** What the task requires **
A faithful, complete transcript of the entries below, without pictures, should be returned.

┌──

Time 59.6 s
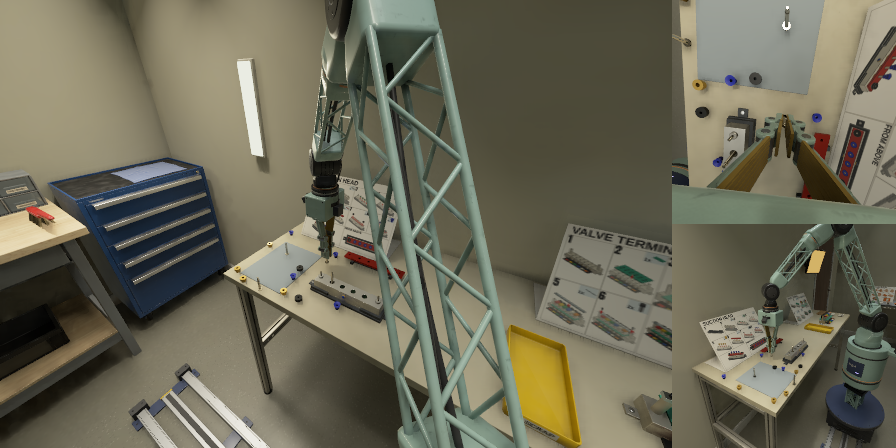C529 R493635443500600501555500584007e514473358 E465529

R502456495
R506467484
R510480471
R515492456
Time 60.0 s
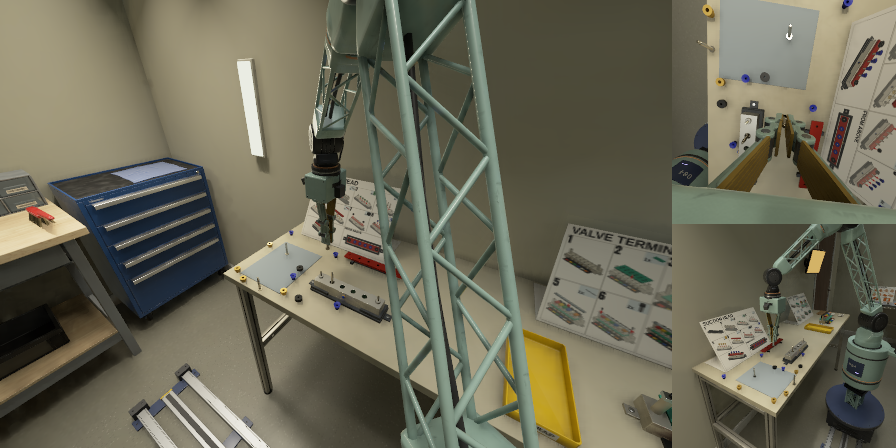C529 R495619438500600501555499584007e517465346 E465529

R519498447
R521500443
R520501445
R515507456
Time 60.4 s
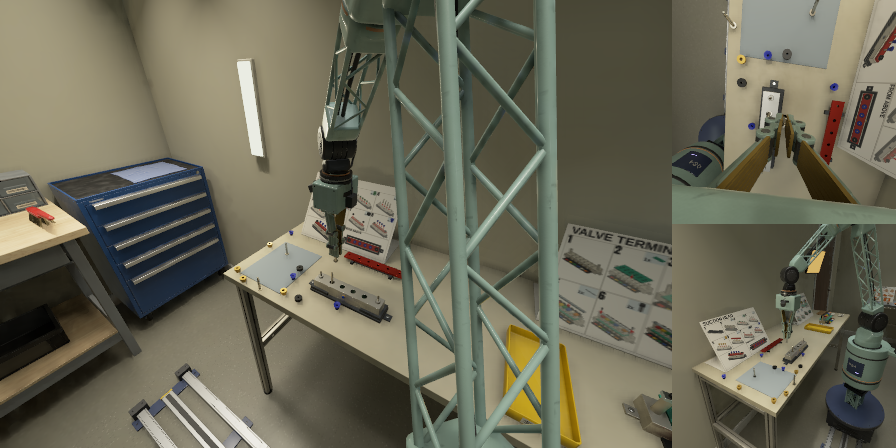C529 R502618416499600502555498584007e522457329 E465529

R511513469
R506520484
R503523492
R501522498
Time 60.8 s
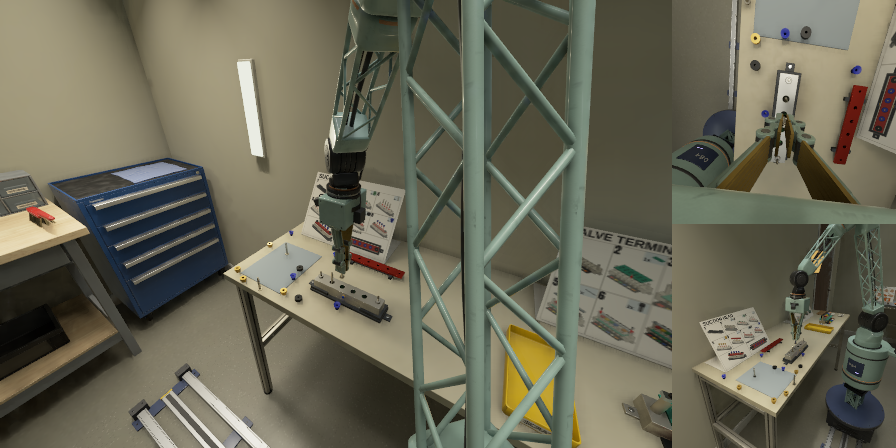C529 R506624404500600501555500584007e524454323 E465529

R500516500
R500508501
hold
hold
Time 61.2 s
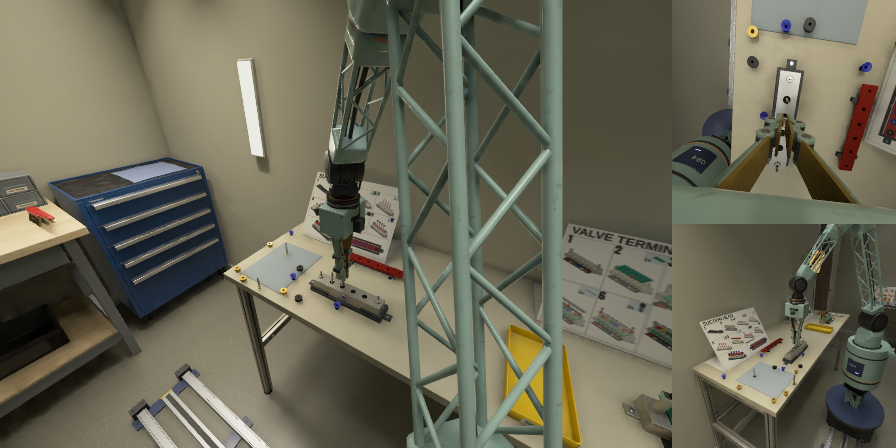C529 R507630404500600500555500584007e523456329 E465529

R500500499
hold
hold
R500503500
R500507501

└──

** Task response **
Time 59.6 s
C529 R493635443500600501555500584007e514473358 E465529

R502456495
R506467484
R510480471
R515492456
Time 60.0 s
C529 R495619438500600501555499584007e517465346 E465529

R519498447
R521500443
R520501445
R515507456
Time 60.4 s
C529 R502618416499600502555498584007e522457329 E465529

R511513469
R506520484
R503523492
R501522498
Time 60.8 s
C529 R506624404500600501555500584007e524454323 E465529

R500516500
R500508501
hold
hold
Time 61.2 s
C529 R507630404500600500555500584007e523456329 E465529

R500500499
hold
hold
R500503500
R500507501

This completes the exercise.